Oscar-winner Kevin Costner has a longstanding reputation for playing movie characters of the good-natured and/or noble variety, be they down to Earth farmers who create their own baseball field (or, if you would prefer, are responsible for raising Superman) or principled men operating on either side of the law. Perhaps that’s why it’s all the more refreshing when Costner goes bad, so to speak, playing a man with a twisted alter ego in 2007’s Mr. Brooks or a lifelong law-breaker unable to empathize with others in this year’s Criminal.
Criminal, for those who didn’t see the film in theaters, stars Costner as Jericho Stewart: a longtime convict whose behavior can be partly attributed to a brain injury that he sustained when he was a child. As it turns out, Jericho’s under-developed frontal lobe makes him the ideal candidate to undergo an experimental surgery; wherein, the memories of recently-deceased CIA agent Bill Pope (Ryan Reynolds) are transferred to Jericho’s mind, allowing him to recover key information that Bill had before he was killed on a mission that involves a hacker who claims to have gained access to the U.S. government’s Intercontinental Ballistic Missle (IBM) system.
Lionsgate will release Criminal on DVD and Blu-ray tomorrow (Tuesday, July 26th, at the time of writing this), so today we’re unveiling an exclusive special features clip from the movie’s home release, titled “Kevin Edits”. The clip features Criminal director Ariel Vroman (The Iceman) talking about how Costner played a role in the editing process on the film, followed by Costner offering his own thoughts on how movies are creatively under-mined when they’re edited in order to fit what is deemed to be a commercially-viable running time.

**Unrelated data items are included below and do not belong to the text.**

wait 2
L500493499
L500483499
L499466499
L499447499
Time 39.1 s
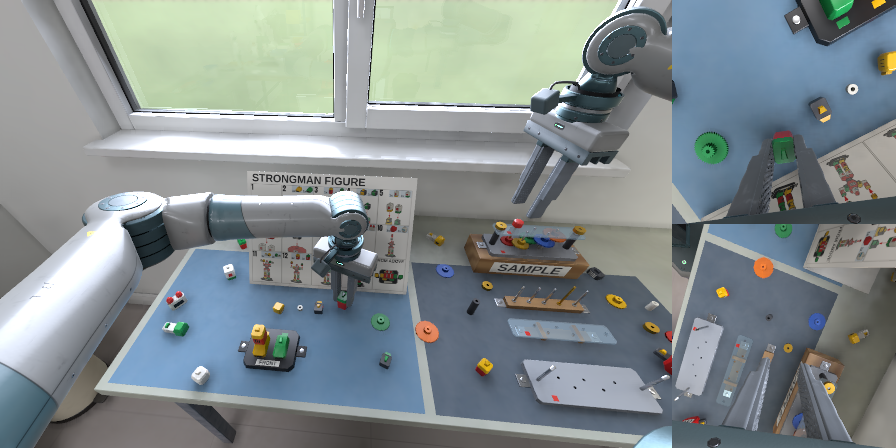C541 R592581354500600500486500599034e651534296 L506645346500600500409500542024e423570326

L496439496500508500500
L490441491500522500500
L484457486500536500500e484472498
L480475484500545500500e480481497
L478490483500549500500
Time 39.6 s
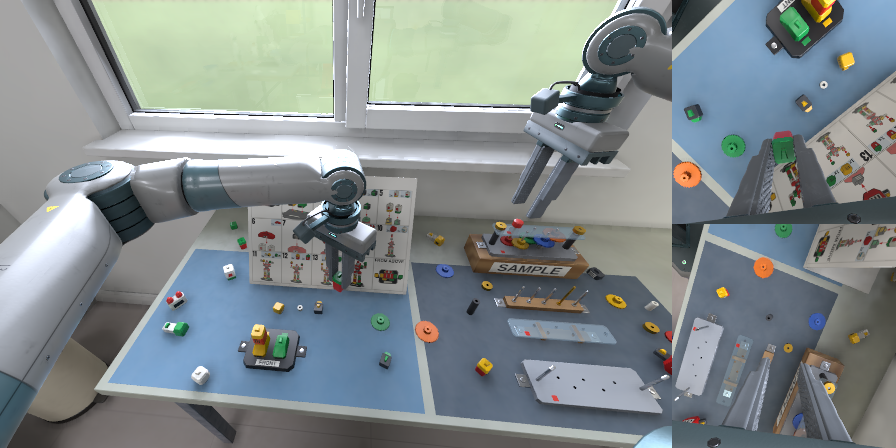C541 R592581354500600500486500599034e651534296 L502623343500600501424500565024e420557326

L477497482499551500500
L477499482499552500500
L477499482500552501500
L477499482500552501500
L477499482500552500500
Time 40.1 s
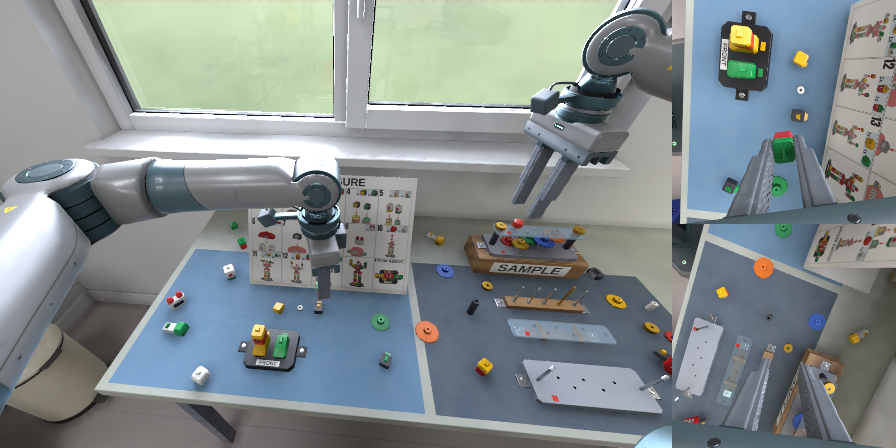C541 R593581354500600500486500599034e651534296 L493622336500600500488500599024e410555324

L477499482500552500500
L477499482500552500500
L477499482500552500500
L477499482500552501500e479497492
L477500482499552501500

Costner, in addition to being an Oscar-nominated actor, is an Oscar-winning filmmaker with the Best Picture-winning Dances with Wolves and the well-received 2003 western Open Range under his belt (he also directed 1997’s critical dud The Postman, but nobody’s perfect). It’s only natural, then, that Vroman would turn to an experience cinematic storyteller such as Costner for advice on constructing not only the overarching narrative structure of Criminal, but the film’s sense of pacing and priorities when it comes to devoting time to plot and character-driven sequences.
In addition to Costner and Reynolds, the cast of Criminal includes such noteworthy names as Gary Oldman (Dawn of the Planet of the Apes), Gal Gadot (Batman V Superman: Dawn of Justice), Tommy Lee Jones (Lincoln), Alice Eve (Star Trek Into Darkness), Antje Traue (Man of Steel), Scott Adkins (The Expendables 3), and Michael Pitt (Boardwalk Empire). The film was written by David Weisberg and his late writing partner, Douglas S. Cook, whose screenwriting resume also includes such 1990s thrillers as The Rock and Double Jeopardy.
Criminal arrives on DVD and Blu-ray on July 26th, 2016.